As Jim mentioned before, relying on injection of qemu command lines gives you no guarantees for backward compatibility of your scripts.

The QEMU command line options can change in name, formatting etc, or they can disappear entirely. This is why it is so much better to use the features of virt-install / libvirt if at all possible, as the tools deal with these compatibility issues for you.

Is this script part of some product deployment step?

If specifically nvme emulation is necessary, it would be better to revive the discussion upstream for libvirt support, but is there a reason why emulating an nvme device in the guest is necessary, as opposed to using a virtio device like virtio-blk or virtio-scsi?


> 
> Also, I guess you mean "pcie-root-port" and not "pci-root-port".
Comment 6 Radovan Varga 2023-08-29 10:15:41 UTC
With the suggested command I managed to deploy the VM but I do not see any nvme disks there.
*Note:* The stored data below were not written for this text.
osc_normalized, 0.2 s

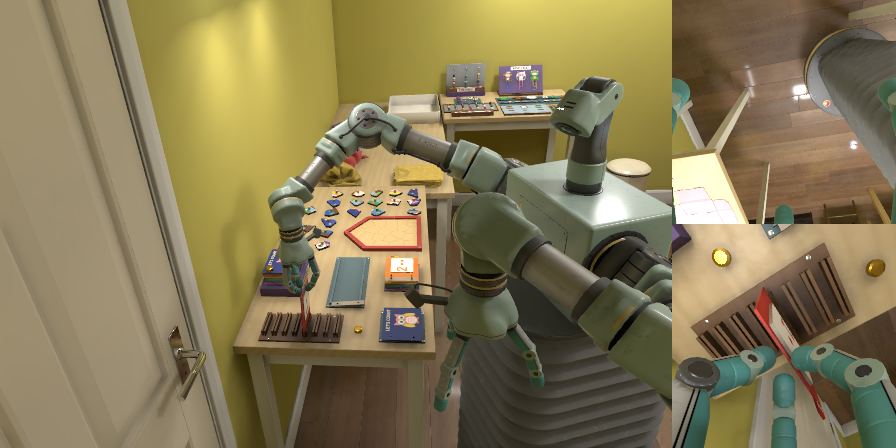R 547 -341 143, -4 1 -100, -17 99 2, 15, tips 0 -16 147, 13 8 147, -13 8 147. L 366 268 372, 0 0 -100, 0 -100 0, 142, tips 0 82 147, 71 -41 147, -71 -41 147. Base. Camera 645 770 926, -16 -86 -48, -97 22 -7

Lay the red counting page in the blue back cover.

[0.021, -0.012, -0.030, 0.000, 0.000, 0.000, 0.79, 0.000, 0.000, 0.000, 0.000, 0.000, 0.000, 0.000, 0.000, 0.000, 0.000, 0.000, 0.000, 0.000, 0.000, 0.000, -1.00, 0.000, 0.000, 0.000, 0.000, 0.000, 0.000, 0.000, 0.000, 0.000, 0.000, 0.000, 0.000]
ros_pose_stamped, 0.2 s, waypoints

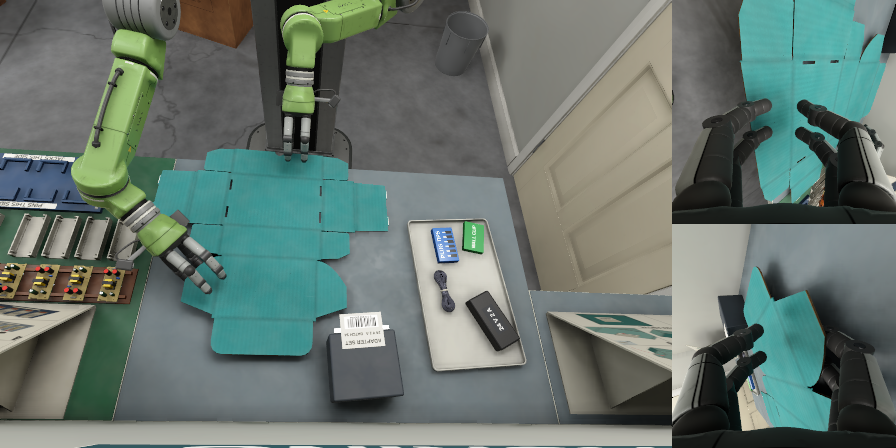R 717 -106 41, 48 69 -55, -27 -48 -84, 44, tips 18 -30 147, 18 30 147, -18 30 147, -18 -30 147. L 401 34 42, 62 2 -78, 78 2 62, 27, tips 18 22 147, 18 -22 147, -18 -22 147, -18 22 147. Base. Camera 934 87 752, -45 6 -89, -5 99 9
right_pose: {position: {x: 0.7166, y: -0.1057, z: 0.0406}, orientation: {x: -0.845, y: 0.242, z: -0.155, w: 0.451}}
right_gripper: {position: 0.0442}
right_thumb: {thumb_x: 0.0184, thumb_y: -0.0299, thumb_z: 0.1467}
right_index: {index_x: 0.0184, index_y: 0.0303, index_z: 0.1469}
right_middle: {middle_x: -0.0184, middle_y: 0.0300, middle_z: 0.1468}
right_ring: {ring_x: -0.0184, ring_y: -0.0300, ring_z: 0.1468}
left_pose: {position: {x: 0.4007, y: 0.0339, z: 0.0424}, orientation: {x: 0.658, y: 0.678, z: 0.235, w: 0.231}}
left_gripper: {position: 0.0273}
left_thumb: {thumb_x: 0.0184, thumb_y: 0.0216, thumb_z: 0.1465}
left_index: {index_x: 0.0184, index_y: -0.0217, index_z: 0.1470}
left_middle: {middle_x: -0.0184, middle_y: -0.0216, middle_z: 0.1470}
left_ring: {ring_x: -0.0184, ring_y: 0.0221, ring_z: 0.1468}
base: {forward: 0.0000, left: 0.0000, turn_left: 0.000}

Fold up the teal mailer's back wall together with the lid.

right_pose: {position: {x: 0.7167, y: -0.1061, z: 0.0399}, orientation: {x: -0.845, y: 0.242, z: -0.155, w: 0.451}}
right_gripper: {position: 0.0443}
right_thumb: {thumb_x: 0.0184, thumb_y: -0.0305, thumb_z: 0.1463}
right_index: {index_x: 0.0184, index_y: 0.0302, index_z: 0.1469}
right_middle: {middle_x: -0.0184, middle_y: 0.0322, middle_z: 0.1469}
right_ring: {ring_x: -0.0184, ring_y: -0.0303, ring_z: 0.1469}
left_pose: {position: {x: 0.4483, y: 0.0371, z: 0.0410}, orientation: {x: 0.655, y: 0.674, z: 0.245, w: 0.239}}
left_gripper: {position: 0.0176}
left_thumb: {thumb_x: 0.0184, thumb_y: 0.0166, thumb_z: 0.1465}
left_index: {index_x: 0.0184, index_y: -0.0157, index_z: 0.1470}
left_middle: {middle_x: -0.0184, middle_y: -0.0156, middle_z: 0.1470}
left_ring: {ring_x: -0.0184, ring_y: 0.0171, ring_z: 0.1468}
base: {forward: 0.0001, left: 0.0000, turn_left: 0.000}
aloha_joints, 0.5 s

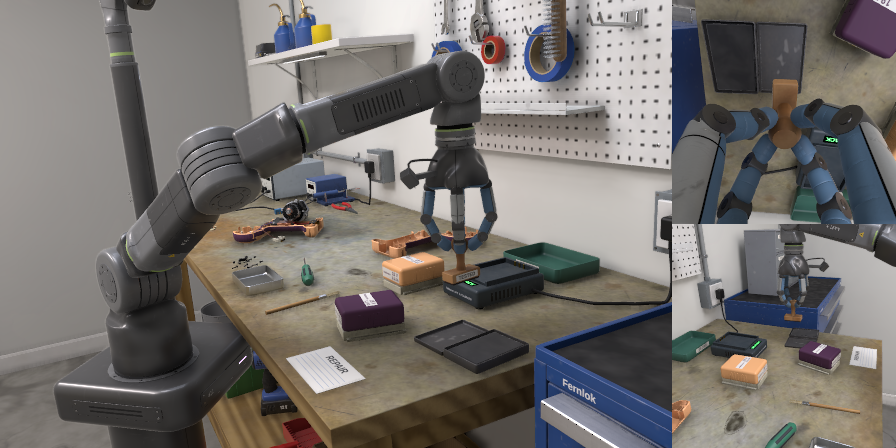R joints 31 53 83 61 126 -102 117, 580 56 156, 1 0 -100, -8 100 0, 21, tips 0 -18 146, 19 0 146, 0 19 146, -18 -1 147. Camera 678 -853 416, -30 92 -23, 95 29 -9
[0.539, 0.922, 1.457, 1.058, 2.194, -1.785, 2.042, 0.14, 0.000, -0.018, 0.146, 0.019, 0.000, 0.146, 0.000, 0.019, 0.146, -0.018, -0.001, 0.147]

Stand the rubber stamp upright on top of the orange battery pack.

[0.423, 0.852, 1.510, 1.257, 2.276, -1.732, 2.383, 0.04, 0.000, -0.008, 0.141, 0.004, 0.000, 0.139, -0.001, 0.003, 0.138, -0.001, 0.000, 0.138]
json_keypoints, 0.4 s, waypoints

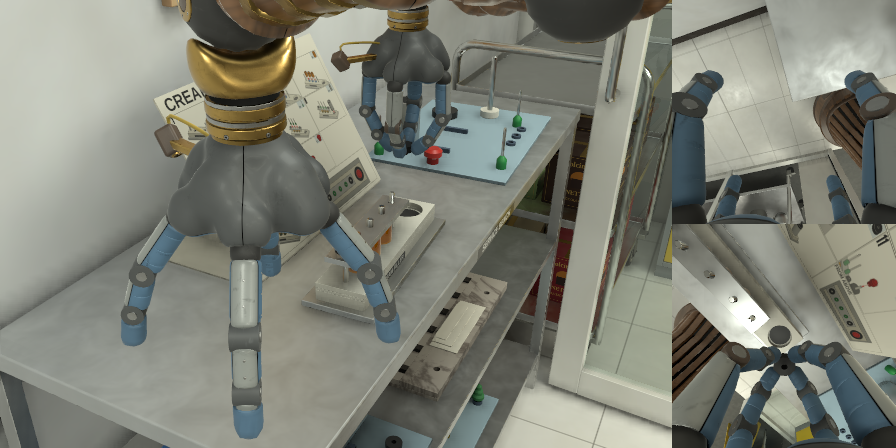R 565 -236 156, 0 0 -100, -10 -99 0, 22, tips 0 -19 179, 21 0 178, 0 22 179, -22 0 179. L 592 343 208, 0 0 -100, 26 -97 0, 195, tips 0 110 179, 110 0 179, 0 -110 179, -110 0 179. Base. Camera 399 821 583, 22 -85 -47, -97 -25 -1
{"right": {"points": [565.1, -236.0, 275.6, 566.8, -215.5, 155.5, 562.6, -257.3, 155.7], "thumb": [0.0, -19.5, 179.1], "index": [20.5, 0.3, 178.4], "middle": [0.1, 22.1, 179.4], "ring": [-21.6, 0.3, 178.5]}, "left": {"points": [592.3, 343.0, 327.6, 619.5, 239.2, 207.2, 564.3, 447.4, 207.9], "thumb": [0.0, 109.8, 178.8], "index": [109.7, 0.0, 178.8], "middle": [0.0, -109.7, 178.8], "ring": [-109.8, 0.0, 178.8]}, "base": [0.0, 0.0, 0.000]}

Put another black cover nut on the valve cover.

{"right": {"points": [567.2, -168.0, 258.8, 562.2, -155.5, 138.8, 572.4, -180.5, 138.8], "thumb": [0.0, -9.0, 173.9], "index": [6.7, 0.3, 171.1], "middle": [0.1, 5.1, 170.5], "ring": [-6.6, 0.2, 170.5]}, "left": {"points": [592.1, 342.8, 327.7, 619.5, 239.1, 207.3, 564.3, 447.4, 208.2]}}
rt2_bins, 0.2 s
Due to lack of time, I cannot investigate it further at the moment but you may want to verify whether the command that convinces virt-install to continue ends up deploying a VM with a nvme disk.
Comment 7 Radovan Varga 2023-08-29 10:20:23 UTC
Created attachment 869082 [details]
Test VM deployed with addr=04.x for nvme drives

The deployment went through but VM doesn't show any nvme devices
Comment 8 Radovan Varga 2023-08-30 07:16:29 UTC
I did a few tests today and when using addr=03.x, I see the nvme devices. With addr=04.1 and above I do not see them. What am I missing?

The goal is to be able to have more than two nvme devices, which is currently the limit with bus 03 as I can only use functions 6 and 7.
Comment 9 James Fehlig 2023-09-11 22:46:01 UTC
(In reply to Radovan Varga from comment #8)
> I did a few tests today and when using addr=03.x, I see the nvme devices.
> With addr=04.1 and above I do not see them. What am I missing?

AFAIK, you can only plug single function devices into qemu's root bus (pcie.0). You would need to use addr=04.0, addr=05.0, addr=06.0, etc.

Alternatively, you can add another multi-function pci-root-port to slot 4 of the root bus, then add your nvme devices to addr=04.1, addr=04.2, addr=04.3, etc. See the qemu and libvirt PCI docs for more info

https://github.com/qemu/qemu/blob/master/docs/pcie.txt
https://libvirt.org/pci-hotplug.html